The gas station owner brought the wall himself, said Michael Doyle, the consignment director at Julien’s, which called the sale a “rare opportunity to own one of Banksy’s early large-scale graffiti murals,” made just as he was becoming the toast of the global art world. Mr. Doyle would not name the owner, but said the mural was installed with his permission after he was approached by Mr. Brainwash, a Los Angeles graffiti artist, to ask if “his friend” could work there. There was no mention of the name Banksy, but the image later appeared on his Web site. The high estimate is $300,000.
But there are signs that the work could fetch much more. This summer, “Slave Labour,” a Banksy mural behind a discount shop in London, was sold at a private auction there for $1.1 million. It depicted a barefoot boy kneeling over a sewing machine, stitching; real Union Jack fabric was attached to the wall. The stencil, which went up in May 2012, became a tourist attraction. In classic Banksy style, the piece had social and political undertones: the shop where it appeared, Poundland, had been embroiled in a controversy about selling goods produced using child labor. When “Slave Labour” disappeared from the building in February, Poundland, which was renting the property, denied it had anything to do with it. (Poundland had cut ties with suppliers in India that employ children several years ago.)

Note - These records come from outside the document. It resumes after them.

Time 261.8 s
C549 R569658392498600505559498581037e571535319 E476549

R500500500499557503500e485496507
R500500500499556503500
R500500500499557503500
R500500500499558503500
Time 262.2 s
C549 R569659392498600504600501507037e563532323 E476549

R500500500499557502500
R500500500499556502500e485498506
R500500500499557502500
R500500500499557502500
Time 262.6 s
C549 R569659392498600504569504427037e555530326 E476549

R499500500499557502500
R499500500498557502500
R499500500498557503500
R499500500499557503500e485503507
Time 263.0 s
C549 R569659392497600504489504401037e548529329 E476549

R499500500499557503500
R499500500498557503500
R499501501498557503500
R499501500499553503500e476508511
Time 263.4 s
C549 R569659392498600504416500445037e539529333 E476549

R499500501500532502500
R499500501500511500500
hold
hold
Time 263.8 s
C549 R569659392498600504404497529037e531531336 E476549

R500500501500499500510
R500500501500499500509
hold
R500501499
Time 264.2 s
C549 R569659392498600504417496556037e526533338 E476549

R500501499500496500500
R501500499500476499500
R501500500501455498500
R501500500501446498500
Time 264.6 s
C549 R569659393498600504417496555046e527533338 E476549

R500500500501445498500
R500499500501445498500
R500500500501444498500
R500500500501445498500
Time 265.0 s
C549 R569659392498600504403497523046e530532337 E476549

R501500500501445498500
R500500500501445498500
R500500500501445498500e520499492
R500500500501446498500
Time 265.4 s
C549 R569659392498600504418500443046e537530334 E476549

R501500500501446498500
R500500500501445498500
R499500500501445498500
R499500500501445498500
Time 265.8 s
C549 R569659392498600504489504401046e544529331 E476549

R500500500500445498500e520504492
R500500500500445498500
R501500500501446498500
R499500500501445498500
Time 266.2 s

“Slave Labour” then popped up in an online listing though an auction house in Miami, but the sale was halted after protests from street art aficionados, who contended that public works were not intended for private consumption. It was eventually sold in London by the owners of the Poundland building. The Sincura Group, a concierge agency in London, handled the sale, and it is also behind the restoration and impending sale of another high-profile Banksy piece, “No Ball Games,” removed from a convenience store in the Tottenham neighborhood in London. Proceeds from its sale will go to charity, Sincura has promised. At the English seaside town of Torquay, another Banksy wall piece was recently covered to protect it.
Ownership of street art has been a hot topic in the art world. Graffiti is, by its very nature, ephemeral, and in most places illegal. Many street artists expect that their work will eventually fade away or be painted over. But as the genre has grown in stature and value, inspiring museum shows and commanding stratospheric prices, enterprising property owners, with adorned walls, are seeing windfalls in a few tagged-up bricks. For his part, Banksy, who documented, and poked fun at, the rise of street art culture in his Oscar-nominated documentary, “Exit Through the Gift Shop,” which starred Mr. Brainwash, has always differentiated between public murals and work for collectors.
“Graffiti art has a hard enough life as it is,” Banksy has said, “before you add hedge-fund managers wanting to chop it out and hang it over the fireplace. For the sake of keeping all street art where it belongs, I’d encourage people not to buy anything by anybody, unless it was created for sale in the first place.” And he has taken pains to repair situations in which the removal of his work has led to destruction. In 2011, he stenciled “This Looks a Bit Like an Elephant” on an oblong water tank on a cliff overlooking the Pacific between Santa Monica and Malibu, Calif., and posted a photo of it on his Web site. The site already had a resident artist: Tachowa Covington had lived in the tank, long abandoned, for seven years. He had kitted it out with furniture and electricity, according to a newspaper article in London in The Independent. He had mail delivered there, too.
But after Banksy added his slogan, the tank was quickly sold by the city to a design agency. Mr. Covington was homeless. When word reached Banksy, he gave Mr. Covington a year’s worth of money for an apartment and bills.
“He helped me so fast, I didn’t have to spend a single day more on the streets,” Mr. Covington told The Independent. “It was like a miracle.”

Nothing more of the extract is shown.